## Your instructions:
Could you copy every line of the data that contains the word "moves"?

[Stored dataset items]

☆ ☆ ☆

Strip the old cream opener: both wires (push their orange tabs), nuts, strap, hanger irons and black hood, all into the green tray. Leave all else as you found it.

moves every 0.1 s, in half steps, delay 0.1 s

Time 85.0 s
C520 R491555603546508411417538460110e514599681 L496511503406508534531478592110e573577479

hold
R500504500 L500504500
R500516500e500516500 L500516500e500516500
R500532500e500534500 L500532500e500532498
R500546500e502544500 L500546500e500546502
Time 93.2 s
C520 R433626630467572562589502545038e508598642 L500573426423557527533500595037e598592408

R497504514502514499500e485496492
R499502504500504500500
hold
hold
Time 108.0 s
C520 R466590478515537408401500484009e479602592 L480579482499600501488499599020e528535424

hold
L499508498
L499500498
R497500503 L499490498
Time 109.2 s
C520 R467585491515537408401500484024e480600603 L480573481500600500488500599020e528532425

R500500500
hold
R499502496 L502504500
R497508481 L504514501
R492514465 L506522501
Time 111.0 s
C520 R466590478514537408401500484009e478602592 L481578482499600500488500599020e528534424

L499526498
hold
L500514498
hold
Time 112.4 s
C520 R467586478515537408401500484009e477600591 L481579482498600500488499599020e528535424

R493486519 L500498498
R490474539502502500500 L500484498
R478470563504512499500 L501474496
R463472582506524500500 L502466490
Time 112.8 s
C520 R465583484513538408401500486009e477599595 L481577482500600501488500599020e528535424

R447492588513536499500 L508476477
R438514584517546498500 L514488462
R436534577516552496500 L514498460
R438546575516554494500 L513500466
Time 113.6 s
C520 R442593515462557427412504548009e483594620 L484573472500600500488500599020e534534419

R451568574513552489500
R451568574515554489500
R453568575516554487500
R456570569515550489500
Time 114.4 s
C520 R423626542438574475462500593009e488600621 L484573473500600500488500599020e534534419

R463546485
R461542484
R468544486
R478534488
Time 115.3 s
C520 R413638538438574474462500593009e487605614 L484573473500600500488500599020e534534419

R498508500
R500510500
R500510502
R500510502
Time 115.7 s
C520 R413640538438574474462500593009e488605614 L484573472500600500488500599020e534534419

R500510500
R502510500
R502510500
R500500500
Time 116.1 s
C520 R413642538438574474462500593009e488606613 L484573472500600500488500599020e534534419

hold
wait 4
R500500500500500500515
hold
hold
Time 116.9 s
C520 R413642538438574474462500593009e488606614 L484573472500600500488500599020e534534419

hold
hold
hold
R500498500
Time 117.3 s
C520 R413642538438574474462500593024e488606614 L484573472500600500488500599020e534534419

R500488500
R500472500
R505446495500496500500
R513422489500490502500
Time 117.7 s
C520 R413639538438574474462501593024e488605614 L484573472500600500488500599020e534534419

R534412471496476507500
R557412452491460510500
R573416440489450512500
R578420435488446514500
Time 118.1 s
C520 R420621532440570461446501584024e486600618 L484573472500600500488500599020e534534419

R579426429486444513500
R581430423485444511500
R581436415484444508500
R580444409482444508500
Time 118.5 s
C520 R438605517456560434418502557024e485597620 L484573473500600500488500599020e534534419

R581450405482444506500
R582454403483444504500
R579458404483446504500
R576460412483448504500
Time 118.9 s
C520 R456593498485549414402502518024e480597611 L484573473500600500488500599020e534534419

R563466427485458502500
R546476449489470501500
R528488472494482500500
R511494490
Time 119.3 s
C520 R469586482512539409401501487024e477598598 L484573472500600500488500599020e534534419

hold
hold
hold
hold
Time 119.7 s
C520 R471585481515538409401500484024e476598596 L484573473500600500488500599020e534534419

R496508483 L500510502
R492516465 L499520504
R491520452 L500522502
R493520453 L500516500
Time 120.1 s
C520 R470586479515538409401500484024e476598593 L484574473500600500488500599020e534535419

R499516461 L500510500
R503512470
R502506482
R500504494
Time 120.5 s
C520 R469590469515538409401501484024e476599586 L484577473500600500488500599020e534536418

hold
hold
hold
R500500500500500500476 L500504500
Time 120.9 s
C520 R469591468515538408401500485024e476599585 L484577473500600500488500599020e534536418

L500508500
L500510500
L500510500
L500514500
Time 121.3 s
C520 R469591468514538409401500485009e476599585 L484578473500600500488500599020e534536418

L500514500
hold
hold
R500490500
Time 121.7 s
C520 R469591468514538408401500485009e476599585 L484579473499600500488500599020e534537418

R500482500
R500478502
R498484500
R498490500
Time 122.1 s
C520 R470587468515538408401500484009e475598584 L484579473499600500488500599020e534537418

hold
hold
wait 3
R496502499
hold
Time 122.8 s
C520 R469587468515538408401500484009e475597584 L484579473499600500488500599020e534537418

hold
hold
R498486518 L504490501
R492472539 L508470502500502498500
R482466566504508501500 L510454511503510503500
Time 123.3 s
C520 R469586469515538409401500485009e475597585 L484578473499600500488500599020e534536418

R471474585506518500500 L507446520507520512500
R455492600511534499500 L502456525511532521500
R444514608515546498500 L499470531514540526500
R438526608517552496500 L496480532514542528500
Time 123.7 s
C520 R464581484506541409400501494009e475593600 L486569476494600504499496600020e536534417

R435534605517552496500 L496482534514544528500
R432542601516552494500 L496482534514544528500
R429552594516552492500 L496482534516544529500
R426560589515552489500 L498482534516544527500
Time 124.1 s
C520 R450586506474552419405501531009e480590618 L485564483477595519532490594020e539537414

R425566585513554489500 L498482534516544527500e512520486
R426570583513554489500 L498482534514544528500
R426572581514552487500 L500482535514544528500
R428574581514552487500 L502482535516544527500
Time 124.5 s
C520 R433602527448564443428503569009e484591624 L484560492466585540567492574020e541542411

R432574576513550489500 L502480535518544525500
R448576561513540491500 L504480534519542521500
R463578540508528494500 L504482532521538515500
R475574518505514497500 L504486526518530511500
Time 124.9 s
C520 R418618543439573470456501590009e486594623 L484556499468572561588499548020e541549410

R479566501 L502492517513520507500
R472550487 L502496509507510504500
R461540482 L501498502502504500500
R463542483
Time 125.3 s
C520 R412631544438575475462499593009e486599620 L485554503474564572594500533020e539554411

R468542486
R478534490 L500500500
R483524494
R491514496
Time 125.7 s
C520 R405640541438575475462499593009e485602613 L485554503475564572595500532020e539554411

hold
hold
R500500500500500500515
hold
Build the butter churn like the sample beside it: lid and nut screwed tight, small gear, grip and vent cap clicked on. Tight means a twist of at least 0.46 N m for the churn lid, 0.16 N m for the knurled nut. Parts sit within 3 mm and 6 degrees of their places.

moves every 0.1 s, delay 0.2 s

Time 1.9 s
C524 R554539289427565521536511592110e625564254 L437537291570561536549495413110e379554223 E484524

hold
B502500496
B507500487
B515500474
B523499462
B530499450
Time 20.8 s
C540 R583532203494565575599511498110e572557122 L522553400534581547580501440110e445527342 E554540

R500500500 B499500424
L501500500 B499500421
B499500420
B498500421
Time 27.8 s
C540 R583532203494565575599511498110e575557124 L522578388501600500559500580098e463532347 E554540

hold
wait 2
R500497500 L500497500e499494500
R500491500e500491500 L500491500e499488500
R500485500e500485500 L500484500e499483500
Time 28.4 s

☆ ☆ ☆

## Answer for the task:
moves every 0.1 s, in half steps, delay 0.1 s
moves every 0.1 s, delay 0.2 s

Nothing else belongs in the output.